Les joueurs à plaindre?
À l’opposée, il est difficile de plaindre les athlètes. Depuis longtemps, les amateurs de sports en ont contre les salaires faramineux versés aux athlètes professionnels, comme les 16 millions que fait Eli Manning à chaque campagne. Indécent. Un joueur de la NFL empoche en moyenne 1,9m par année. De gros bidous pour jouer 16 parties par années.

Pour tous les Eli Manning et son salaire de 16 millions par année, il y a des dizaines de plombiers.
Mais il faut prendre les choses en considération. Le salaire moyen n’est pas le reflet de la situation des joueurs de la NFL. Selon Businessweek, le salaire médian d’un footballeur était de 770 000$ en 2010. C’est donc dire que la moitié des joueurs de la ligue empochent moins que cette somme. Nous sommes loin des 1,9 millions. Toujours selon Businessweek, la carrière moyenne d’un footballeur est de 3,5 ans. Si on effectue une simple multiplication, on se rend compte que le montant qu’empochera le joueur moyen de football est loin d’être faramineux. Pour tous les Manning, il y a des dizaines de plombiers. Voilà pourquoi j’estime que l’Association des joueurs et DeMaurice Smith ne se tiendraient pas debout si elle acceptait de laisser un milliard supplémentaire des revenus aux propriétaires.

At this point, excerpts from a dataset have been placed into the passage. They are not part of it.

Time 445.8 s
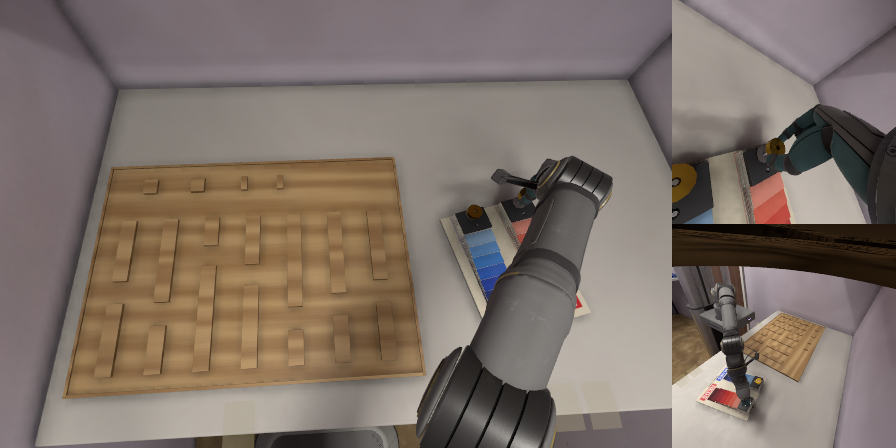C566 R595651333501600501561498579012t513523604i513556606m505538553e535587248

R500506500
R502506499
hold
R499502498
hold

Fort heureusement pour les athlètes, il semblerait que la possibilité de voir deux parties de saison régulière être ajoutées au calendrier ne s’est pas réalisée. Si l’idée avait fait plaisir aux amateurs et aux poches des propriétaires, elle n’aurait rien donné de bon pour les athlètes. La ligue est de plus en plus violente, les plaqués de plus en plus physiques et la santé des joueurs de plus en plus à risque, alors rajouter deux parties n’aurait fait qu’enrichir les proprios sans donner de réels bénéfices aux joueurs. Si la NFL veut absolument un calendrier de 18 parties, sa main d’œuvre devra alors vendre ce droit très cher. Et par le fait même, demander que deux parties hors-concours soient éliminées, parce que le football pré-saison, tout le monde s’en fout!
Retour au travail
Avec le conflit qui tire à sa fin, les dirigeants de la NFL sont à établir un calendrier de retour au travail. Tout sera condensé et on parle d’une période de 72 heures où les équipes pourront signer leurs propres agents libres. Imaginez la folie. La période des joueurs autonomes risque d’être réduite, ce qui donnera un bon spectacle. En fin de compte, si la NFL parvient à démarrer à temps, les partisans oublieront vite ce lockout et afflueront vers les enceintes sportives par milliers. On oublie rapidement dans le monde du sport.